Il y a une pub qui passe présentement à la télé et dans les salles de cinéma québécoises, une publicité choc, une publicité montrant un homme, prenant le visage de sa femme entre ses mains, une femme complètement terrorisée, paralysée par la peur, la peur d’un homme qui lui demande de lui répondre quand il lui parle, qui la bouscule, qui arrive tout près de la frapper, qui la projète par terre et qui lorsqu’il lui demande de se relever voit apparaître un policier. Autrefois, nul autre que la femme n’aurait pu porter plainte pour violence conjugale, maintenant, les policiers peuvent porter plainte contre l’agresseur à la place de la victime. Cette publicité m’a donné l’idée de vous présenter quelques publicités sociétales sur la violence conjugale, des pubs de différents pays francophones et de différentes époques, des pubs coups de poings. Malheureusement je n’en ai pas trouvé où l’agresseur est une femme et la victime un homme, ce qui ne veut pas dire que le phénomène n’existe pas, je dirais même qu’il semble être en pleine expansion.

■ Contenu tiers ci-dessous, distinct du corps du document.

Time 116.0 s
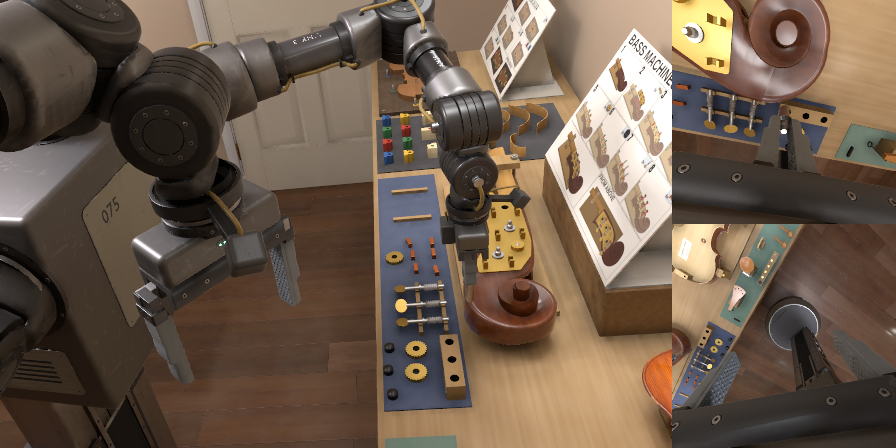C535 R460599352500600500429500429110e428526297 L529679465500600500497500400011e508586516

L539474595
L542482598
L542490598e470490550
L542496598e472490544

Première publicité: slogan: La violence conjugale est un crime. (publicité diffusée en 2007 par le gouvernement du Québec), d’une durée de 29 secondes:
Deuxième publicité: Publicité réalisée en 1988 au Québec par le défunt cinéaste Jean-Claude Lauzon et mettant en scène Louison Danis (Maman Bougon). Durée (1:28):
Troisième publicité: Campagne de la Fédération Nationale Solidarité Femme, publicité possiblement diffusée en 2006 en France. Le message est le suivant: Un homme qui maltraite sa femme apprend la violence à ses enfants. On peut y voir en effet un jeune garçon, regardant son père battre sa femme, venir près d’elle, alors que sa mère est étendu par terre, pour venir lui donner un coup de pied dans les côtes. Durée (0:45):
Quatrième publicité: Publicité pour le lancement du nouveau service, le 3919, service téléphonique venant en aide aux victimes de violences conjugales en France, en 2007. Le message est le suivant: Parlez-en avant de ne plus pouvoir le faire. Si la victime ne réagit pas, qu’elle ne téléphone pas, qu’elle ne va pas chercher de l’aide, l’issue final c’est la mort. Durée (0:23):
Cinquième publicité: Cette fois-ci une publicité d’Amnesty International, division Belgique, possiblement diffusée en 2007, où l’on montre un jeune couple vivant paisiblement alors qu’une femme est en train de se faire battre de l’autre côté de la rue, dans un appartement. L’homme, assis confortablement sur le divan, pitonnant sur son portable, entend les cris mais n’agit pas, n’intervient pas, se lève et va fermer la fenêtre pour ne plus entendre ces cris insupportables. Durée (0:30):
Cette dernière publicité ressemble étrangement dans son approche à une publicité américaine où l’on voit un homme et une femme, dans leur lit, l’homme lit une revue, alors que sa femme écoute attentivement la dispute féroce qui éclate chez ses voisins du haut, ne pas réagir face à la violence, l’homme étire sa main au-dessus de sa table de chevet et au lieu de prendre le téléphone, il éteint la lampe.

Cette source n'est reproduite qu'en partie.